思考法(その6:孫子)
- のり
- 2025年12月22日
- 読了時間: 3分
今回は、古代の兵法書だが、軍事だけでなく現代のビジネス戦略にも応用されているという「孫子」について調べてみました。
1.「孫子」とは?
紀元前5世紀頃の春秋戦国時代の中国にて、呉で将軍を務めた孫武(通称:孫子)
によって著されたとされている古代兵法書で、世界最古の軍事理論書の一つとされて
います。
しかしながら著者の孫武には謎が多く、以下の理由から後世の脚色の可能性が高いと
指摘を受けています。
・ 史料に孫武の逸話が記されているが、そこに出てくる戦術と「孫子」の理論に
食い違いがある
・ 孫武が生きていたのは春秋戦国時代(紀元前5世紀頃)とされるが、孫子の文体や
思想には戦国時代(紀元前4~3世紀)の特徴が見られる
・ 孫子は13篇に分かれ、戦略・戦術・情報戦などを網羅しているが、当時の軍事思想
としては非常に体系的すぎる
私としては後世の脚色だろうが何だろうが、役に立つものは使えばいいという考え
ですので、上記のような孫武の存在に関する考察は専門家の方にお任せしたいと
思います。
2.「孫子」のどこが現代のビジネスに応用されているのか?
「孫子」の思考法の代表的なものと、そのビジネスへの応用例を挙げてみます。
思考法 | ポイント | ビジネス応用例 | サンプル |
戦わずして勝つ | 百戦百勝は聞こえがいいが最善ではなく、戦わないで勝つことが最善である。 | 価格競争を避け、差別化・ブランド力で勝負 | Appleは、価格ではなくデザインやエコシステムで市場を支配した。 |
敵を知り己を知れば百戦危うからず | 自分と相手を正しく理解することで、自分を優位に保つ。 | 市場調査と競合分析を徹底し、自社の強み・弱みを把握 | Amazonは、顧客データを徹底分析し、競合より先に顧客ニーズを満たした。 |
勢を以て勝つ | 力だけではなく、流れや勢いを利用する。 | トレンドやテクノロジーの波を利用 | Netflixは、潮流を先取りして物理的なレンタル業からストリーミングへ転換した前衛者となった。 |
用間篇(情報戦) | 情報は勝敗を決める。 | データ分析・AIの活用で顧客行動を予測 | Googleは、膨大な検索データを基に広告戦略を展開している。 |
虚実篇(強みと弱みの活用) | 自分の弱点を隠して敵の弱点を突く。 | 競合が弱いニッチ市場で勝負 | Slackは、ゲーム開発者向け社内チャットツールをベースに開発者が抱えるコミュニケーション改善という明確な課題を深く掘り下げてビジネスハブ製品を作り上げた。 |
「孫子」の戦略の筆頭は「戦わずして勝つ」ことです。
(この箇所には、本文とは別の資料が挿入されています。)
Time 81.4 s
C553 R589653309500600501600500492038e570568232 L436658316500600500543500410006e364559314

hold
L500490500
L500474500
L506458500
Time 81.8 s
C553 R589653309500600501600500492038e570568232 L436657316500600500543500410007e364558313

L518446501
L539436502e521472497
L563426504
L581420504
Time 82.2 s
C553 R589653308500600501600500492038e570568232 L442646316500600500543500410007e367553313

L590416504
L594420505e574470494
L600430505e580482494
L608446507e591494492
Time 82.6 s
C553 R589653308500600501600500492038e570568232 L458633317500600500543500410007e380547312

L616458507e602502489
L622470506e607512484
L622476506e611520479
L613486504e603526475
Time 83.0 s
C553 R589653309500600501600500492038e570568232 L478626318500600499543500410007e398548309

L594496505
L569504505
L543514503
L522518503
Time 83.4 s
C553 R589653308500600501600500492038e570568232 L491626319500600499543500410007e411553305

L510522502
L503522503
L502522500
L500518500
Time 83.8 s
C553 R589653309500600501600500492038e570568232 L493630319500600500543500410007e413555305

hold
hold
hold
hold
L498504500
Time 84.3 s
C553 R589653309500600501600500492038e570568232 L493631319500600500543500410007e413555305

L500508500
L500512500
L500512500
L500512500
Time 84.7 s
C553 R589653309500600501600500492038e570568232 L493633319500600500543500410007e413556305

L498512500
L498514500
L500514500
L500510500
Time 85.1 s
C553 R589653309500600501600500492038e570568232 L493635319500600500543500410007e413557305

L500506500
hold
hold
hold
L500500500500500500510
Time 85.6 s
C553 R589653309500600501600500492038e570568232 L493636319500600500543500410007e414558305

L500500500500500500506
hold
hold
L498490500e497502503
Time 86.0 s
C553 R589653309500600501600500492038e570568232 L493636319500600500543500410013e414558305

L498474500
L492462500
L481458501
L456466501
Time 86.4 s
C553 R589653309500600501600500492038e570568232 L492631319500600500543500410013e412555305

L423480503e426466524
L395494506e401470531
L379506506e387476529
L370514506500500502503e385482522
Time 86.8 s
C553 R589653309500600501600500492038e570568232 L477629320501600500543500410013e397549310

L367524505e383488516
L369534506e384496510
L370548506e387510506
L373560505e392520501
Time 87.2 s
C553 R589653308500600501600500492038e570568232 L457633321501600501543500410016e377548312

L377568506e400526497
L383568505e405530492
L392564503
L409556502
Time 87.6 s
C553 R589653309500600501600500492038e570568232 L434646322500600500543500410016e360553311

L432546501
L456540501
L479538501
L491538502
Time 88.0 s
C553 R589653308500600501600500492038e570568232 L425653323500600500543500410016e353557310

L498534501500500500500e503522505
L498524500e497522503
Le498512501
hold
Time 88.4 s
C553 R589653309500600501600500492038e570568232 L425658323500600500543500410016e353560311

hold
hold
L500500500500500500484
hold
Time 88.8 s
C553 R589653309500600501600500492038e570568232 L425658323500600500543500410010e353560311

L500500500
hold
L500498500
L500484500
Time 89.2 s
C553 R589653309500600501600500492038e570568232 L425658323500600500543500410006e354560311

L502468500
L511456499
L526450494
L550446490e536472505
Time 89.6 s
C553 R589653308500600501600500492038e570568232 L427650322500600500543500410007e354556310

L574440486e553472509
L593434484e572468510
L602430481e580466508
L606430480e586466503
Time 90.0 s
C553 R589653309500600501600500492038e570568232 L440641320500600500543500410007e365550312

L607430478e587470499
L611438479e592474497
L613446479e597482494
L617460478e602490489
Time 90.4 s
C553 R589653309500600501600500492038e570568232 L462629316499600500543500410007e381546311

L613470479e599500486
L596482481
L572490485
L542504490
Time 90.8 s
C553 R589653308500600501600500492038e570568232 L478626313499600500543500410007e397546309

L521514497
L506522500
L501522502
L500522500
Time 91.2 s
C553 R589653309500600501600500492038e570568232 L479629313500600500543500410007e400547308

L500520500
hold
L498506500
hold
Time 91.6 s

これは、「直接対決を避け、情報・
準備・タイミングで勝つ」ことを説いており、現代の競争戦略そのものです。
3.所感
「戦わずして勝つ」が実現できればこれに越したことはないのですが、当然ながらそう
簡単に実現できるものではありません。「運が良ければ戦わずに済む」ということ
ではなく、情報収集と準備によって、実行に移した時点で勝利がほぼ確定している状態
に持って行くという考え方です。
この考え方に倣い、何事をするにもその実行段階が「勝利の確認作業」となるように、
情報収集・準備をしていこうと思います。